Guy Rogers, member of Temple University basketball team, 1955-1956

The most exciting feature of the new look and schedule for Palestra play, however, was a feature wholly unrelated to the physical stadium itself. Instead, it was the promise that a courtside views could be had both within and without the redesigned Palestra. “Pennsylvania’s Palestra,” announced the Daily Pennsylvanian on October 28, “may become the basketball capital of the world due to a contract to be signed this afternoon. The contract will enable WHPF (Channel 12) to televise all the second games of the Palestra doubleheaders.” Penn, the “original pioneer in both football and basketball video,” would once again bring basketball TV to Philadelphia, “for the first time since 1952.”

The athletic departments of the five schools rushed to plan and coordinate the logistics of the new city series. They replaced the old practice of buying season passes for one particular seat with a ticket plan based around season-ticket books for five dollars apiece; students could exchange their coupons for individual tickets on game day (for less than 40 cents per ticket, over 14 games). The Daily Pennsylvanian explained:

The coupon system became necessary because of the number of Philadelphia teams using the Palestra, according to Athletic Business Manager John Rossiter. Since three of the five squads playing their home schedules on the local hardwoods may be scheduled on the same night, student cheering sections will be rotated between the north and south sides. Thus a single reserved seat for the entire season is not feasible.
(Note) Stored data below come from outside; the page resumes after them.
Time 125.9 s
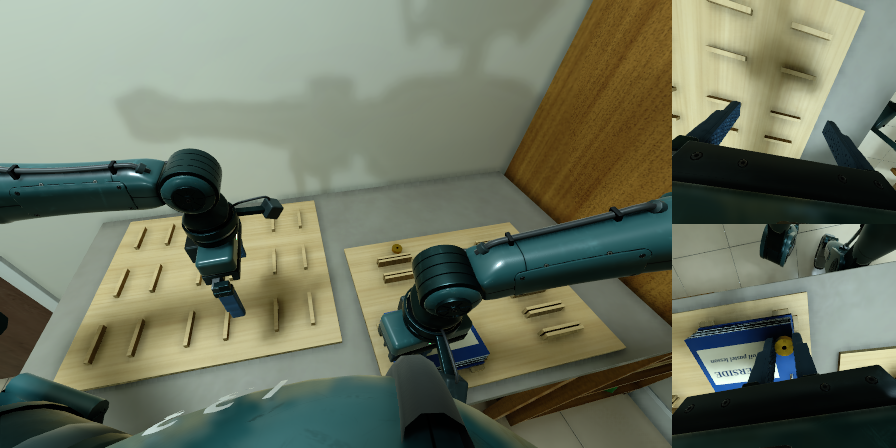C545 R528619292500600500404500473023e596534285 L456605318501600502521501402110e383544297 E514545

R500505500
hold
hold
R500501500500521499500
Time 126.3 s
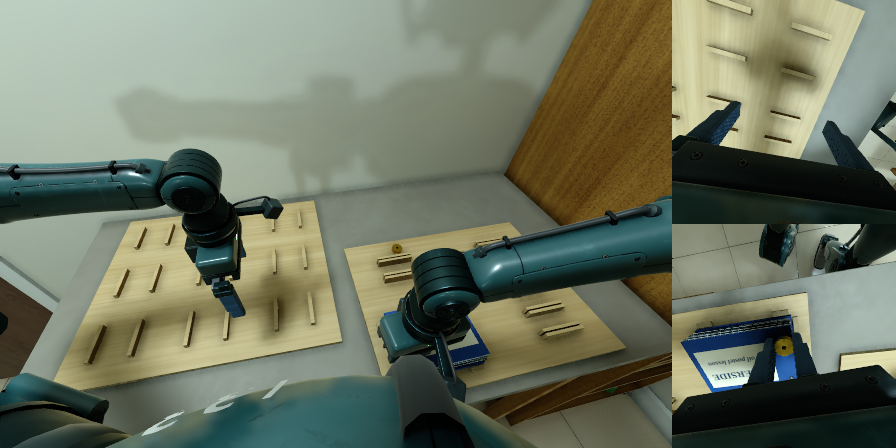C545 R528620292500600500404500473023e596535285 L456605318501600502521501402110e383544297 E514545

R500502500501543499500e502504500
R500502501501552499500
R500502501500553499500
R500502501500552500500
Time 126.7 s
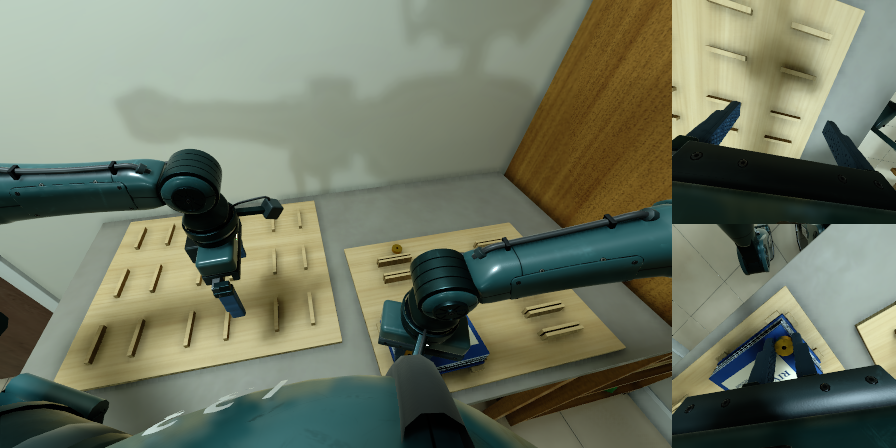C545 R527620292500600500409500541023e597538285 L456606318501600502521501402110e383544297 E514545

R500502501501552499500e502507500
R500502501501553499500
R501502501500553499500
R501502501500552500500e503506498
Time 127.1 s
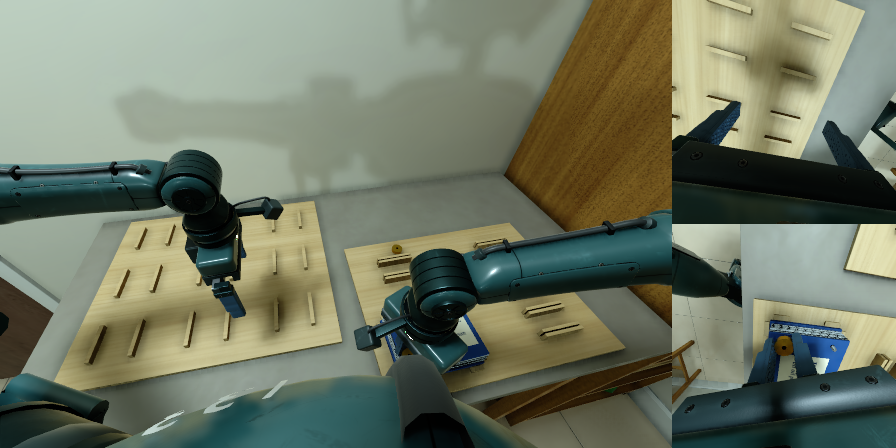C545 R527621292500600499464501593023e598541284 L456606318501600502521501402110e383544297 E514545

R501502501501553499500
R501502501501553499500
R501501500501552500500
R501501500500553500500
The athletic directors of Temple and Lasalle accepted “three trophies” for which the five teams would compete; one for the “team with the best record against the other four” from the Philadelphia Inquirer,” one for the player “best typifying the qualities of sportsmanship, scholarship, and leadership” from the Food Fair chain of grocery stores, and one for most valuable player, from the Philadelphia Screenwriter’s Association, in memory of Temple publicist Bob Geasey.

Basketball, Penn vs. Villanova, 1955-1956 season

And so, by December, the stage was set for the first round of what would become a Philadelphia institution. Excitement spilled out of the pages of the Daily Pennsylvanian. It ran a four part series that December on Penn’s “Palestra Partners,” providing the Penn student body with detailed portraits of the teams they would soon face in intra-city play:

  • St. Joseph’s, who had already won their first three games, could be expected to add “Lustre to Palestra,” led by 6″6 center Bill Lynch.
  • For Villanova, prospects looked somewhat less lustrous. ‘Nova coach Al Severance told the DP that “this year will be strictly an effort year;” they had lost their star, Bob Schafer, to professional basketball.
  • LaSalle’s Explorers found themselves in a similar position. They had lost both Tom Gola, their star of the 1954-55 season, and their coach. Though the entire “1954-55 nucleus” remained, save Gola, new coach Jim Pollard remarked that his team lacked the “one big man” they really needed.
  • Temple had also suffered the loss of two of its stars, Harry Silcox and Al “Lefty” Didriksen, but nevertheless “boasted two essentials which they have sorely lacked for several seasons – height and depth,” as well as “three veteran starters” – Hal Lear, Hal Reinfeld, and Leon Smith.
  • Penn, led by Joe Sturgis and Fran Mulroy, was looking to better its own performance, but faced the challenge of a “vastly improved Ivy League” in addition to the new test of intra-city play.

On December 14, 1955, Villanova and St. Joseph’s faced off against each other in the refurbished, 9100 seat Palestra. The birth of a bastion of Philadelphia sports was complete.

 

Historical sources available in the University of Pennsylvania Archives include issues of the Daily Pennsylvanian, Philadelphia Big 5 Records, and the Trustees’ Minutes.